I've run into the question on SO, and got curious. So, I've tried to run the following:
use libc::kill;
use std::process;
fn main() {
unsafe {
kill(process::id() as i32, libc::SIGSEGV);
}
}
Unexpectedly, this program runs without error - playground.
However, the same code with other signals (SIGUSR2, for example) exits as expected, and the C code with SIGSEGV also crashes as expected:
int main()
{
kill(getpid(), 11);
return 0;
}
Is Rust doing some special handling of segmentation faults?

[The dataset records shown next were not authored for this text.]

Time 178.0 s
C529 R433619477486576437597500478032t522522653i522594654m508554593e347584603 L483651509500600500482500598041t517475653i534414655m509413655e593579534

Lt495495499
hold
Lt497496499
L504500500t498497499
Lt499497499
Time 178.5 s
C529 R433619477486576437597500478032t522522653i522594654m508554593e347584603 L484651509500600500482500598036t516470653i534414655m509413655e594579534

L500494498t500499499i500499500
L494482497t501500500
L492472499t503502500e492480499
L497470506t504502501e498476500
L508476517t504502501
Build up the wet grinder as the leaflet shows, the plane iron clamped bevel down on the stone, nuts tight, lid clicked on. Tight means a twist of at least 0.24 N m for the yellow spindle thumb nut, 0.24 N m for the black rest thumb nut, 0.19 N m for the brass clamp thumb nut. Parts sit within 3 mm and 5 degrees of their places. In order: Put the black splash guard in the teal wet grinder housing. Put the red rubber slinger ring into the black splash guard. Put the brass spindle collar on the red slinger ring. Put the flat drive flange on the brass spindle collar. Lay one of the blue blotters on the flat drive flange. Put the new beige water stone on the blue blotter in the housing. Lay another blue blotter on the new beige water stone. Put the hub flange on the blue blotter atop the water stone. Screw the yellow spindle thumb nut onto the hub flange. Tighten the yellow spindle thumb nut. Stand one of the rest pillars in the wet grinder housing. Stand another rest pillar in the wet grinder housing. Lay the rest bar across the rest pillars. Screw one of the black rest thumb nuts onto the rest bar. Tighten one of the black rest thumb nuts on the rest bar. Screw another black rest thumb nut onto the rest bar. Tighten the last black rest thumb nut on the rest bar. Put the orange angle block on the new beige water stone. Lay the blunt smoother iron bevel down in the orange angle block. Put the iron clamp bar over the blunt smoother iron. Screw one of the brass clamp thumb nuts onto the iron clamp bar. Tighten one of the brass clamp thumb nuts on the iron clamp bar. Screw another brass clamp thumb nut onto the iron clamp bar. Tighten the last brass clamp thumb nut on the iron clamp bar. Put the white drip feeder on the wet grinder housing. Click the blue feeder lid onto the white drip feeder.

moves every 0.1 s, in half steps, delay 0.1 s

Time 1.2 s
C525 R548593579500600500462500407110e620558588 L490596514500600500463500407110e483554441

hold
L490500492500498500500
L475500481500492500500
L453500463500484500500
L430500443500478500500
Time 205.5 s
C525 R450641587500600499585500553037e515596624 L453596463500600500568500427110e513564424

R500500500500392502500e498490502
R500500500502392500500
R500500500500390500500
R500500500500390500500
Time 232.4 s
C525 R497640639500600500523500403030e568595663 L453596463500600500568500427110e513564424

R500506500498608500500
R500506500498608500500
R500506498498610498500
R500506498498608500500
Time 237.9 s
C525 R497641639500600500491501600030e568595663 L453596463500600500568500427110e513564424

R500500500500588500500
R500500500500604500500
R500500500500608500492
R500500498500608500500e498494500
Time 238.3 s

Yes it would happen the signal is handled by rust, I can reproduce your example.
fn main() {
use std::io::{stdin,stdout,Write};
let mut s=String::new();
let _=stdout().flush();
stdin().read_line(&mut s).expect("Did not enter a correct string");
}
then kill -SEGV <pid> first does not affect this program, and after a second invocation does result in a sigsegv.
I couldn't find an explicit reason for this, although this seems related to the handling of stack overflow. Here are some links discussing the existence of the handler:
P.S. side effect of that is that first sigsegv gets ignored in your case. Which actually is bad I think. I'm actually not sure why they don't abort in both cases
The intent is that returning from the SIGSEGV handler (without having "fixed" anything) will cause the same fault again. Then the default kernel handler will take control, setting the right signal exit status, saving a core dump, etc. We would miss that stuff if we just aborted.
But with a manually killed signal, there's nothing to cause it a second time.
If you return from an actual SIGSEGV fault, you'll resume at the same instruction pointer that caused the fault. If the handler didn't change anything to improve the situation, it will fault again. Since Rust's handler resets itself to the default, the re-fault will have the kernel terminate the process.
Try with something like dereferencing a bad pointer, and it will die on that SIGSEGV.